213 A.3d 1004
Pa. Super. Ct.2019Background
- On June 19, 2014, Daniel Andrews allegedly shot two people (Crosby and Nesmith) during a gathering; both victims were hospitalized and Andrews was arrested the same day after discarding a firearm and behaving combatively. Andrews confessed to the shootings at the police station later that evening.
- Andrews was charged with aggravated assault, persons not to possess a firearm, carrying a firearm without a license, carrying a firearm in public in Philadelphia, and possession of an instrument of crime; a jury acquitted him of aggravated assault and the PIC charge was later dismissed.

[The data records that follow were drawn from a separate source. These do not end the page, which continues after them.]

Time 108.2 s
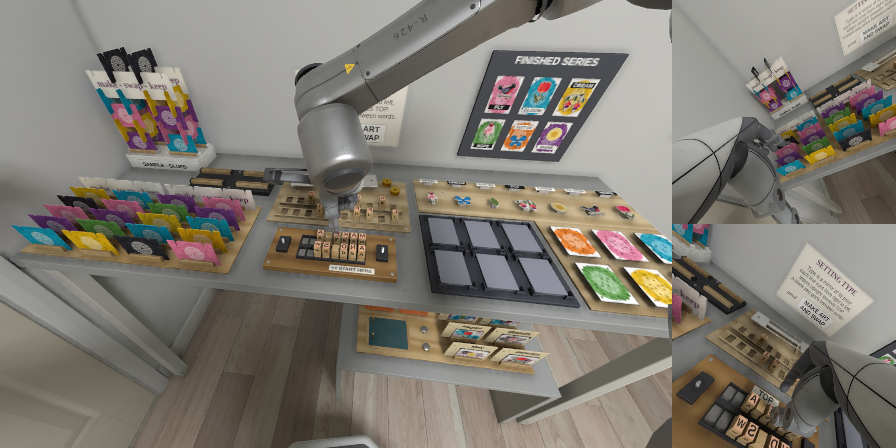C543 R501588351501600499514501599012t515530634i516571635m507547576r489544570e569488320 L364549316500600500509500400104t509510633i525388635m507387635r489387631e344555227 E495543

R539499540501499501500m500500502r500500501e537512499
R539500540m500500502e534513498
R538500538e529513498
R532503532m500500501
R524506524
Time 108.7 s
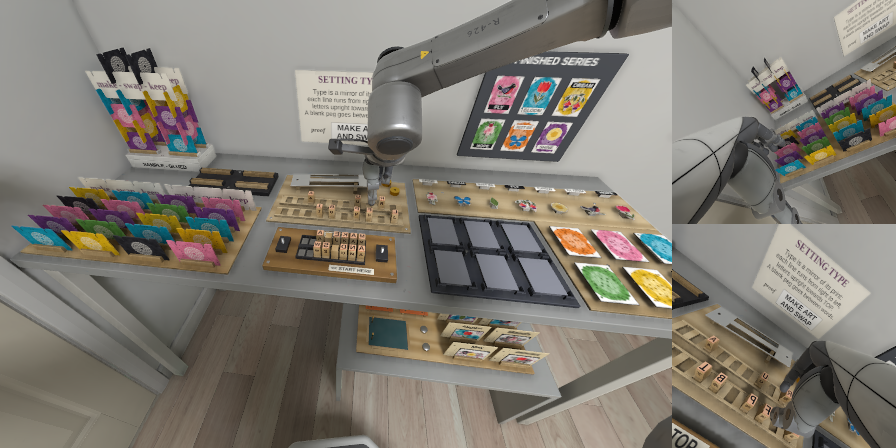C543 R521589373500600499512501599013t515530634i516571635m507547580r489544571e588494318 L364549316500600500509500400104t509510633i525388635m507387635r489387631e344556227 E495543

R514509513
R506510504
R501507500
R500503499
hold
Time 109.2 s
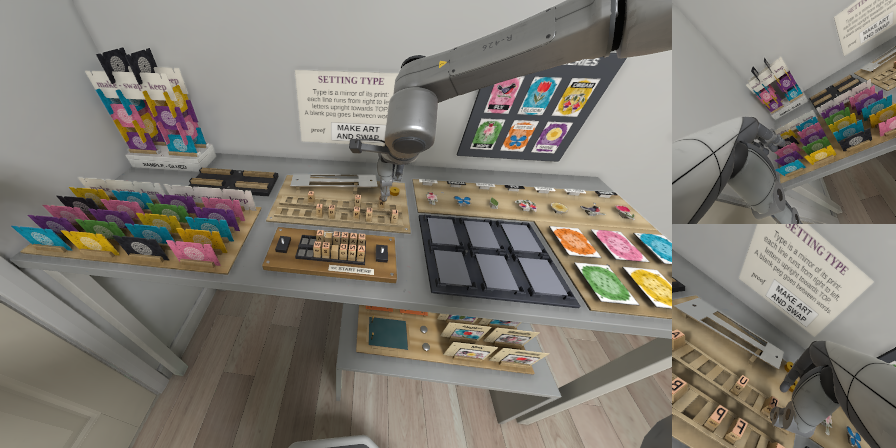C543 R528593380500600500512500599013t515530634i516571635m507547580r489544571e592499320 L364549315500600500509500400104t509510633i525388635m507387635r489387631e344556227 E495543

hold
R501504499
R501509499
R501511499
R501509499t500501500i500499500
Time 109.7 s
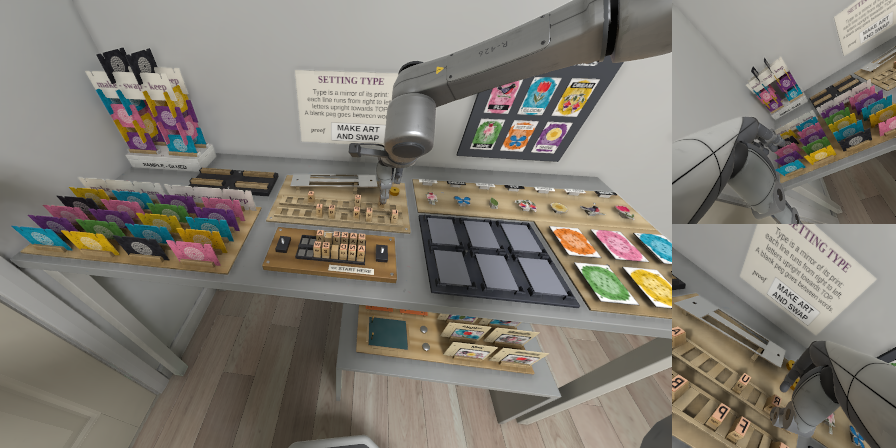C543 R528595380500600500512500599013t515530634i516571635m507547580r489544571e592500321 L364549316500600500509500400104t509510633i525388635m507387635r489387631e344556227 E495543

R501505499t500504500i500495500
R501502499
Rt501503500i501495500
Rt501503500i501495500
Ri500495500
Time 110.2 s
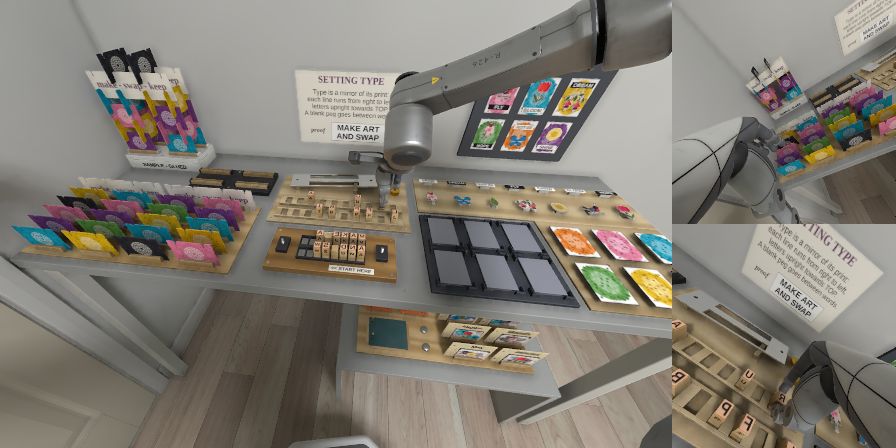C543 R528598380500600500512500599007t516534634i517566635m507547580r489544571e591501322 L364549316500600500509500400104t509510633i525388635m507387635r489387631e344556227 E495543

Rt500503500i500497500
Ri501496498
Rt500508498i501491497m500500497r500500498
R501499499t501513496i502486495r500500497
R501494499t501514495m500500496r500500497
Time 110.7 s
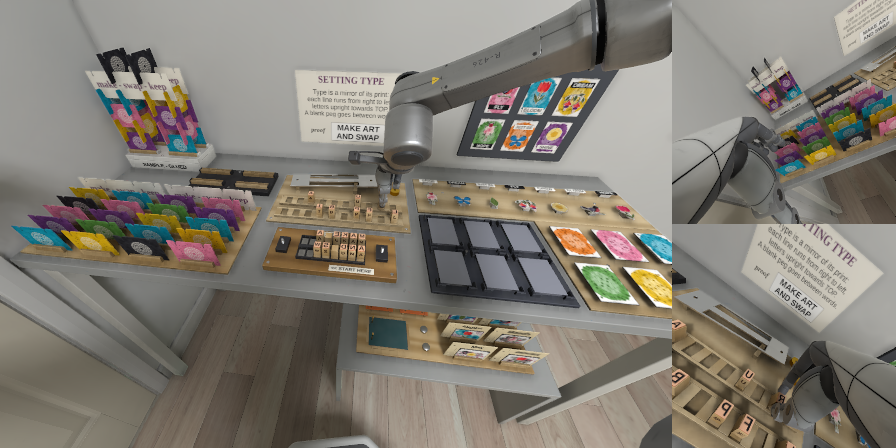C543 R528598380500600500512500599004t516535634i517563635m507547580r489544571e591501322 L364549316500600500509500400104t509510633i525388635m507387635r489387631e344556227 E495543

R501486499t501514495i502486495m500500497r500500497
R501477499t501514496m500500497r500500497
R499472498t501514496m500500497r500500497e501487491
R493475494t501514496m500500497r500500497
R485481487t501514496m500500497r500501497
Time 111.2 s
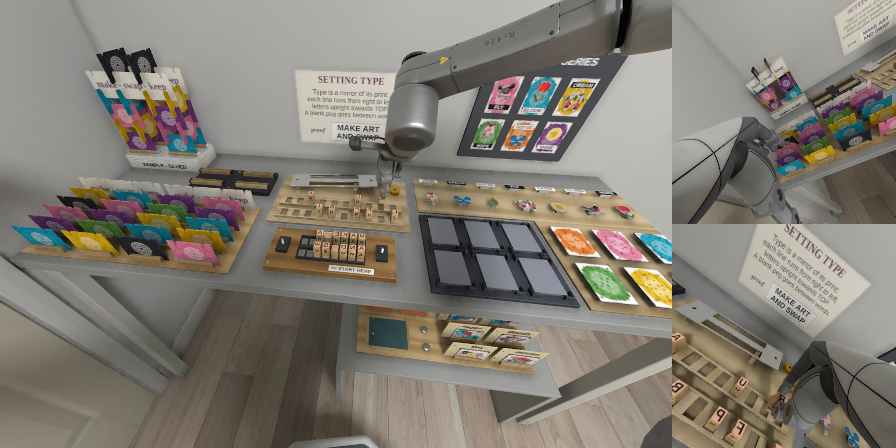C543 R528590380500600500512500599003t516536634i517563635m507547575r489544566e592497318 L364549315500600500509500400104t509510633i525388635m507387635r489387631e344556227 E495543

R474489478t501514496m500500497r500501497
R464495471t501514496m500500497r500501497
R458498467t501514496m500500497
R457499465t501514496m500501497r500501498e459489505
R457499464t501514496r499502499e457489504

- Pretrial, Andrews moved to dismiss under Pa.R.Crim.P. 600 (speedy trial), to suppress evidence based on alleged defects in the search-warrant affidavit (Franks challenge), and to suppress his custodial confession as involuntary; the trial court denied all motions.
- At trial the defense presented involuntary-intoxication evidence (claiming unknowing K-2 ingestion). Andrews was convicted on several VUFA counts and sentenced to consecutive terms totaling 8–20 years’ imprisonment.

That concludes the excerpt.